As recently as a year ago, the oil market was in a panic about changes to the kind of fuel that ships must burn.

A senior executive called the switch the biggest change to the oil industry ever. Traders were anticipating a bonanza. The shipping industry was warning about potential accidents. Volatility in air-fuel, trucking and other costs were being touted.

While some of those concerns linger, things have subsequently calmed down a little. This story looks at why and what’s likely to happen next.

Crude Shift

The regulations from the UN’s International Maritime Organization, which start in January, require ships to burn fuel containing less sulfur. That makes life difficult for refineries because residual oil -- the stuff that vessels mostly use today -- often has high concentrations of the substance.

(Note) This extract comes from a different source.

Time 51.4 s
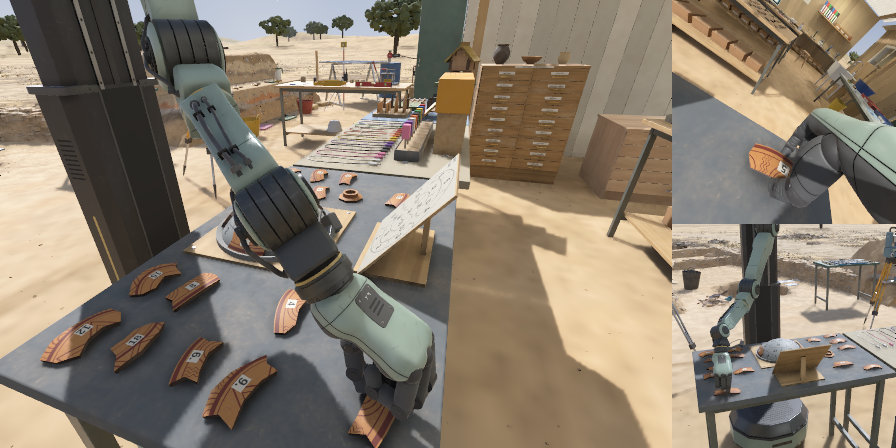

Part of the panic has been addressed by a shift in the type of crude that’s being pumped out of the ground globally. Much of it is now less dense and contains less sulfur, lowering the pressure on refineries to find a way to remove the pollutant blamed for causing acid rain and aggravating human health conditions like asthma.

Shale oil production has surged in the U.S., while supply of medium and heavy crudes containing more sulfur has ebbed due to sanctions on Iran, the collapse of Venezuela, and OPEC’s persisting output cuts. The end result -- say analysts at Wood Mackenzie Ltd., Facts Global Energy, Energy Aspects Ltd. and JBC Energy GmbH -- has been curbed supplies of the heavier, sulfurous ship fuel that owners will be mostly barred from buying next year. That’s eased fears of a huge oversupply.

While that shift in crude output should result in less high-sulfur fuel oil, it raises a different question: will producing the new, cleaner fuels that ships need also become easier?

The short answer is yes, at least a little bit, according to Wood Mackenzie. Overall, the crude coming out the ground in 2020 has a slightly higher yield of the middle-distillate type fuels that will be used by ships, according to an analysis by the firm comparing the market with 2016. One concern, though, is that the abundance of lighter crudes also risks creating a glut of naphtha, a product used to make gasoline and petrochemicals.